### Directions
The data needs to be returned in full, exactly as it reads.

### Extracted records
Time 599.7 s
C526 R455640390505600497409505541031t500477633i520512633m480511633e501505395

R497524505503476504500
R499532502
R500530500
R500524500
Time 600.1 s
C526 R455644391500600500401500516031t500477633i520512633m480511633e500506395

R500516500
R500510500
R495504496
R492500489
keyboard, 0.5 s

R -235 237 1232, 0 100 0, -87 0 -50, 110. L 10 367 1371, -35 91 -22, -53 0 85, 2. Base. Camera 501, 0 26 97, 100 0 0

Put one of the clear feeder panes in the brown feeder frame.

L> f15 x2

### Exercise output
Time 599.7 s
C526 R455640390505600497409505541031t500477633i520512633m480511633e501505395

R497524505503476504500
R499532502
R500530500
R500524500
Time 600.1 s
C526 R455644391500600500401500516031t500477633i520512633m480511633e500506395

R500516500
R500510500
R495504496
R492500489
keyboard, 0.5 s

R -235 237 1232, 0 100 0, -87 0 -50, 110. L 10 367 1371, -35 91 -22, -53 0 85, 2. Base. Camera 501, 0 26 97, 100 0 0

Put one of the clear feeder panes in the brown feeder frame.

L> f15 x2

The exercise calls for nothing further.